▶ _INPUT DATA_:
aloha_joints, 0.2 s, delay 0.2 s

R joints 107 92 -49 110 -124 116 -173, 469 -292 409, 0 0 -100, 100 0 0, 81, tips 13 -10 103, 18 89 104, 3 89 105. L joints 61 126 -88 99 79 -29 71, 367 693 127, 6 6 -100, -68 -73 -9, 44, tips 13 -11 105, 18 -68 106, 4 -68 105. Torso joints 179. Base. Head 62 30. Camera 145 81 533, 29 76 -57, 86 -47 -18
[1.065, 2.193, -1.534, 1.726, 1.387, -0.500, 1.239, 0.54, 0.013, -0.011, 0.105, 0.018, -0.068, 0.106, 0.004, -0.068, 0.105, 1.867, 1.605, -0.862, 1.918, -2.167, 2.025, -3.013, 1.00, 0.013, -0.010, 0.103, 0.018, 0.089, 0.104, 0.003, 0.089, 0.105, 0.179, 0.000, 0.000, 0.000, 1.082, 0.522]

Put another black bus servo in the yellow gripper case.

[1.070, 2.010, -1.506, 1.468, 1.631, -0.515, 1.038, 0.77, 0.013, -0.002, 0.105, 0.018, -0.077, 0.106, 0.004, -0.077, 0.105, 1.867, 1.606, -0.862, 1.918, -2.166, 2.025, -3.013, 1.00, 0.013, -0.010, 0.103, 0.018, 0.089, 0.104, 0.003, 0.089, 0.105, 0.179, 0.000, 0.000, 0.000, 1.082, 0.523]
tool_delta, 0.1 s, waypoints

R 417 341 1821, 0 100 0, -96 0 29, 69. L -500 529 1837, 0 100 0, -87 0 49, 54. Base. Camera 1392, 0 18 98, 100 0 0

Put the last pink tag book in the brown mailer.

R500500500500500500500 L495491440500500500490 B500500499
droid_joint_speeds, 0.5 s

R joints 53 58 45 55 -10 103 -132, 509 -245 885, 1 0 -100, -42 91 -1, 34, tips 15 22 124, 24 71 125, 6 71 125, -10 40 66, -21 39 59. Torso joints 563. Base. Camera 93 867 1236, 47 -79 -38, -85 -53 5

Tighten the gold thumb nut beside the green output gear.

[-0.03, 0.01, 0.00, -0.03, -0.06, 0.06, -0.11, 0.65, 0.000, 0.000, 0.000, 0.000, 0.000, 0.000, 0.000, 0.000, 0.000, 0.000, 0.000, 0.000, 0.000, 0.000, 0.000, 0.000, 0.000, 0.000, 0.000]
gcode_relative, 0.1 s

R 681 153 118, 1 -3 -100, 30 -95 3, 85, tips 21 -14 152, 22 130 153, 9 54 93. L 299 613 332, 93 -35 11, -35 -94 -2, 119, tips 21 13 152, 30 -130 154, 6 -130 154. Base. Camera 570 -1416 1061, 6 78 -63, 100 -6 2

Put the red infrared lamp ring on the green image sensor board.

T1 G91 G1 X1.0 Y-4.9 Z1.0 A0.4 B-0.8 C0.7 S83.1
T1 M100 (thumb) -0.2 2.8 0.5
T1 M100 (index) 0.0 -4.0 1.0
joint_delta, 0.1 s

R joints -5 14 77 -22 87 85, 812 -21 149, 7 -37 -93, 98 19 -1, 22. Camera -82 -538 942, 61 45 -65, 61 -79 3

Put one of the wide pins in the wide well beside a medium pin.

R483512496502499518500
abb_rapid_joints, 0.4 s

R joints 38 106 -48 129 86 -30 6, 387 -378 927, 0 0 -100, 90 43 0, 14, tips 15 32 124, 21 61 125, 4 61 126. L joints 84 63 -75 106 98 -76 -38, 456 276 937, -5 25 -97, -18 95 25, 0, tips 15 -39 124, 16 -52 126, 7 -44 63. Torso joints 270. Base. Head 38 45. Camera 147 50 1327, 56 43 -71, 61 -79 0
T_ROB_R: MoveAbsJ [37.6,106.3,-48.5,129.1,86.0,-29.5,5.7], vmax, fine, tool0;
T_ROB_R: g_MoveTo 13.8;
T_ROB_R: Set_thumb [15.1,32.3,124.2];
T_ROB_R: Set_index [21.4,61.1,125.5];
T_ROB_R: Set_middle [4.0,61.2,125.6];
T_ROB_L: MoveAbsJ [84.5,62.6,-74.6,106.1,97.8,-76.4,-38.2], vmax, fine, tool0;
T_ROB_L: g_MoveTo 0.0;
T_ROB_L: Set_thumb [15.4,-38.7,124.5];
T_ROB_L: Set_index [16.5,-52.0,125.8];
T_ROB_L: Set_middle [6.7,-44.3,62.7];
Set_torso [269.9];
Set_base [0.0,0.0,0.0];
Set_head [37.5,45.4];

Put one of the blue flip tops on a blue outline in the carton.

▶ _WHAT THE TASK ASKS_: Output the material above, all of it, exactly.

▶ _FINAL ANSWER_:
aloha_joints, 0.2 s, delay 0.2 s

R joints 107 92 -49 110 -124 116 -173, 469 -292 409, 0 0 -100, 100 0 0, 81, tips 13 -10 103, 18 89 104, 3 89 105. L joints 61 126 -88 99 79 -29 71, 367 693 127, 6 6 -100, -68 -73 -9, 44, tips 13 -11 105, 18 -68 106, 4 -68 105. Torso joints 179. Base. Head 62 30. Camera 145 81 533, 29 76 -57, 86 -47 -18
[1.065, 2.193, -1.534, 1.726, 1.387, -0.500, 1.239, 0.54, 0.013, -0.011, 0.105, 0.018, -0.068, 0.106, 0.004, -0.068, 0.105, 1.867, 1.605, -0.862, 1.918, -2.167, 2.025, -3.013, 1.00, 0.013, -0.010, 0.103, 0.018, 0.089, 0.104, 0.003, 0.089, 0.105, 0.179, 0.000, 0.000, 0.000, 1.082, 0.522]

Put another black bus servo in the yellow gripper case.

[1.070, 2.010, -1.506, 1.468, 1.631, -0.515, 1.038, 0.77, 0.013, -0.002, 0.105, 0.018, -0.077, 0.106, 0.004, -0.077, 0.105, 1.867, 1.606, -0.862, 1.918, -2.166, 2.025, -3.013, 1.00, 0.013, -0.010, 0.103, 0.018, 0.089, 0.104, 0.003, 0.089, 0.105, 0.179, 0.000, 0.000, 0.000, 1.082, 0.523]
tool_delta, 0.1 s, waypoints

R 417 341 1821, 0 100 0, -96 0 29, 69. L -500 529 1837, 0 100 0, -87 0 49, 54. Base. Camera 1392, 0 18 98, 100 0 0

Put the last pink tag book in the brown mailer.

R500500500500500500500 L495491440500500500490 B500500499
droid_joint_speeds, 0.5 s

R joints 53 58 45 55 -10 103 -132, 509 -245 885, 1 0 -100, -42 91 -1, 34, tips 15 22 124, 24 71 125, 6 71 125, -10 40 66, -21 39 59. Torso joints 563. Base. Camera 93 867 1236, 47 -79 -38, -85 -53 5

Tighten the gold thumb nut beside the green output gear.

[-0.03, 0.01, 0.00, -0.03, -0.06, 0.06, -0.11, 0.65, 0.000, 0.000, 0.000, 0.000, 0.000, 0.000, 0.000, 0.000, 0.000, 0.000, 0.000, 0.000, 0.000, 0.000, 0.000, 0.000, 0.000, 0.000, 0.000]
gcode_relative, 0.1 s

R 681 153 118, 1 -3 -100, 30 -95 3, 85, tips 21 -14 152, 22 130 153, 9 54 93. L 299 613 332, 93 -35 11, -35 -94 -2, 119, tips 21 13 152, 30 -130 154, 6 -130 154. Base. Camera 570 -1416 1061, 6 78 -63, 100 -6 2

Put the red infrared lamp ring on the green image sensor board.

T1 G91 G1 X1.0 Y-4.9 Z1.0 A0.4 B-0.8 C0.7 S83.1
T1 M100 (thumb) -0.2 2.8 0.5
T1 M100 (index) 0.0 -4.0 1.0
joint_delta, 0.1 s

R joints -5 14 77 -22 87 85, 812 -21 149, 7 -37 -93, 98 19 -1, 22. Camera -82 -538 942, 61 45 -65, 61 -79 3

Put one of the wide pins in the wide well beside a medium pin.

R483512496502499518500
abb_rapid_joints, 0.4 s

R joints 38 106 -48 129 86 -30 6, 387 -378 927, 0 0 -100, 90 43 0, 14, tips 15 32 124, 21 61 125, 4 61 126. L joints 84 63 -75 106 98 -76 -38, 456 276 937, -5 25 -97, -18 95 25, 0, tips 15 -39 124, 16 -52 126, 7 -44 63. Torso joints 270. Base. Head 38 45. Camera 147 50 1327, 56 43 -71, 61 -79 0
T_ROB_R: MoveAbsJ [37.6,106.3,-48.5,129.1,86.0,-29.5,5.7], vmax, fine, tool0;
T_ROB_R: g_MoveTo 13.8;
T_ROB_R: Set_thumb [15.1,32.3,124.2];
T_ROB_R: Set_index [21.4,61.1,125.5];
T_ROB_R: Set_middle [4.0,61.2,125.6];
T_ROB_L: MoveAbsJ [84.5,62.6,-74.6,106.1,97.8,-76.4,-38.2], vmax, fine, tool0;
T_ROB_L: g_MoveTo 0.0;
T_ROB_L: Set_thumb [15.4,-38.7,124.5];
T_ROB_L: Set_index [16.5,-52.0,125.8];
T_ROB_L: Set_middle [6.7,-44.3,62.7];
Set_torso [269.9];
Set_base [0.0,0.0,0.0];
Set_head [37.5,45.4];

Put one of the blue flip tops on a blue outline in the carton.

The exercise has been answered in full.